Going The Distance
Review by Lisa Giles-Keddie
LONG-distance relationships can be hard at the best of times, but when you don’t intend for the inevitable ‘falling in love’ process to happen, they can be a feat of military precision and planning to keep the fire burning.
Romcoms have seen their fair share of long-distance amour, from Casablanca to Sleepless in Seattle, but what each one needs to sustain viewing interest is a believable couple right from the word go.
Drew Barrymore and Justin Long, as fledgling lovers Erin and Garrett, are just that in the gritty and witty new rom-com Going The Distance, which isn’t entirely unexpected considering the stars’ real-life, on-off relationship has sparked as much interest as their on-screen one.
Not only are they instantly credible as Erin and Garrett, but they’re also so likeable and endearing that we find ourselves totally rooting for them without question. They both play ‘average, everyday and down-to-earth’ exceptionally well, without succumbing to the gloss and promise of idyllic bliss that other rom-coms rely on.
American Teen documentary maker and director Nanette Burstein seems comfortable directing this, not making life easy for our enamoured pair, and keen to show each character’s annoying traits and faults (but not to nauseating extreme) hence upping their credibility value further.

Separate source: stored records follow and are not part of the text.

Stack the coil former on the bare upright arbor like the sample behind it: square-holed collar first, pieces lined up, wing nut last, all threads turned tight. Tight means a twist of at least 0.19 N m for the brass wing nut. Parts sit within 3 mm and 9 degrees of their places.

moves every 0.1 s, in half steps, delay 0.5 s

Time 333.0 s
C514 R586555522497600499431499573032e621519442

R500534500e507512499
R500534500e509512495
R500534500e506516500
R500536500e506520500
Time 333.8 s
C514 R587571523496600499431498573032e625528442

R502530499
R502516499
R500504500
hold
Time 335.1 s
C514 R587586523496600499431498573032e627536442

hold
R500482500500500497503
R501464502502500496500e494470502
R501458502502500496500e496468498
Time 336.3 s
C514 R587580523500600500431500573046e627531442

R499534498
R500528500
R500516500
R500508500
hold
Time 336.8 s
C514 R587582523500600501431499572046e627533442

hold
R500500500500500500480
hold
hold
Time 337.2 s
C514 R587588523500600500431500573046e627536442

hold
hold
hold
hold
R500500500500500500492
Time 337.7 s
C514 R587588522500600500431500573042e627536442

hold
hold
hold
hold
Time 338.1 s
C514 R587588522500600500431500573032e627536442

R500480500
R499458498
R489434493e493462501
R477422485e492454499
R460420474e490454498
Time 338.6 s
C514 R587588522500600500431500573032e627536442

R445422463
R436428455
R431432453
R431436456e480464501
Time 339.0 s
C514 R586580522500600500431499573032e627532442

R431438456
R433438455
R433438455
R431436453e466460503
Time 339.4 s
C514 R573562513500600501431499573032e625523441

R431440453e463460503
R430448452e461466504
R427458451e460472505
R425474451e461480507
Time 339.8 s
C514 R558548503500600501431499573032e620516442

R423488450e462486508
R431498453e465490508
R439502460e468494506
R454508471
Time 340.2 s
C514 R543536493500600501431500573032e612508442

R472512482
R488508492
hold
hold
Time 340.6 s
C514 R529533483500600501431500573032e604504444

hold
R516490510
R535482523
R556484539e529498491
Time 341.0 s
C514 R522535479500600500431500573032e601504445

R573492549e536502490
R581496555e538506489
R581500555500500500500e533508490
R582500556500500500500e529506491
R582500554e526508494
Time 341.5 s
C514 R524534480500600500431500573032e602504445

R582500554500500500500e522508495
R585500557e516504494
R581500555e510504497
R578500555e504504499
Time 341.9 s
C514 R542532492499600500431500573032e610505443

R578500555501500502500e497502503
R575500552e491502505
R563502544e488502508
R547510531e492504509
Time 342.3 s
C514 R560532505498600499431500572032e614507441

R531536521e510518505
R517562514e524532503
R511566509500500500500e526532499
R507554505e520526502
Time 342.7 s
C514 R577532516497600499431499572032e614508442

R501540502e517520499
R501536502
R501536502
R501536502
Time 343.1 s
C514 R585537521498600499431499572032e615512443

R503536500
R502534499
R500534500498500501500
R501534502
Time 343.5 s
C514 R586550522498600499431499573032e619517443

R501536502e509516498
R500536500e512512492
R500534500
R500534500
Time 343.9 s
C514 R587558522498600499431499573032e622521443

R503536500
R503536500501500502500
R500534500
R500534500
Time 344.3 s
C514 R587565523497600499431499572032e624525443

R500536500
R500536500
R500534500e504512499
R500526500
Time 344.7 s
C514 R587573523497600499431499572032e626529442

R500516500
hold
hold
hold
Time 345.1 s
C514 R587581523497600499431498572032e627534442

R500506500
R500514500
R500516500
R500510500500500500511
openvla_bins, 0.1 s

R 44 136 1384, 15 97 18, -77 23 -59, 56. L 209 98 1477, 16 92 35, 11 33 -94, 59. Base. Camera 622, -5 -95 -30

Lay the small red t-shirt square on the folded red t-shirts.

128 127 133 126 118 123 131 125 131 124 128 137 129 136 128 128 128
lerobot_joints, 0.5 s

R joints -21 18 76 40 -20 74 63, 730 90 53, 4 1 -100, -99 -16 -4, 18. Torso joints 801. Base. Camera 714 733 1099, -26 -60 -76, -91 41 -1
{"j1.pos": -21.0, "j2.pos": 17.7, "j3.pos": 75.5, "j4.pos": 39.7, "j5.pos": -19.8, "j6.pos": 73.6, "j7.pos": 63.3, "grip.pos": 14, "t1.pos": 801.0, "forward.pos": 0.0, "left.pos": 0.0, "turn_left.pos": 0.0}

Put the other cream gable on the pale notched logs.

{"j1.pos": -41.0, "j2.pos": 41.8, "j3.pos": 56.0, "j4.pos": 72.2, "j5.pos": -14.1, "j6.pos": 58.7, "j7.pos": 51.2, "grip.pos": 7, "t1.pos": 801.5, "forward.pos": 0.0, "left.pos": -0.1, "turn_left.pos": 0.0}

The result is that some moments of madness are actually cringeworthy to watch, as if Erin and Garrett are two of your closest friends making fools of themselves during the course of attaining true love.
That’s not to say that Going The Distance doesn’t offer a fairly average plot – we know they are going to get together for the long term, the question is how? Nothing new there.
But it does have a couple of interesting variations on certain scenarios, where you believe one thing is bound to happen – ‘as it says here on the rom-com script’, but are pleasantly proven wrong.
The smart laughs are helped by an even smarter and clued-up supporting cast that includes Christina Applegate as Erin’s uptight and neurotic sister Corinne, Charlie Day and Jason Sudeikis as the standard, unlucky-in-love and questionably attractive best pals of Garrett, and Jim Gaffigan as Corinne’s sex-starved, hen-pecked hubby Phil who is greeted with more than he wants of Garrett on their first encounter at his family dining table.
Not that Barrymore and Long couldn’t hold their own in the comedy arena anyway, it just makes for a stronger impact when all factors are firmly in place to deliver the punchlines.
Rom-com darling Barrymore finally gets her dream role of quirky, cutesy and ballsy, all rolled into one character, playing aspiring print reporter Erin, ironically making the shrinking world of journalism seem even more desirable to venture into.
The actress veers into type at times, as we have seen her in Never Been Kissed and 50 First Dates, but just manages to pull Erin clear of many clichés, almost creating a rom-com role reversal in parts, with behaviour normally associated with the male lead.
Similarly, Long refuses to let record label employee Garrett succumb to dopey guy-in-love, with both characters showing a fighting spirit and retaining their independent side.
The majority of big laughs actually come from Applegate, who is the queen of straight-laced gag delivery even in the midst of an apparent run-of-the-mill domestic situation.
She embodies this role completely, despite being disappointingly under-used. In fact, even though Applegate and Barrymore make an excellent sisterhood union on-screen, Applegate is guilty of outshining the lead in the majority of scenes they share.
Rom-coms, like relationships, are all about chemistry: If it isn’t there from the start, it isn’t going to be there at the end. Couple this chemistry with believable characters and modern-day woes that all can relate to, and you have a successful date movie that apeals to both sexes.
Hence, it is the likes of Going The Distance and others such as (500) Days of Summer that are opening up the genre to a wider audience and that’s not a bad thing considering the rom-com’s potential comedy spectrum.
Going The Distance comes highly recommended.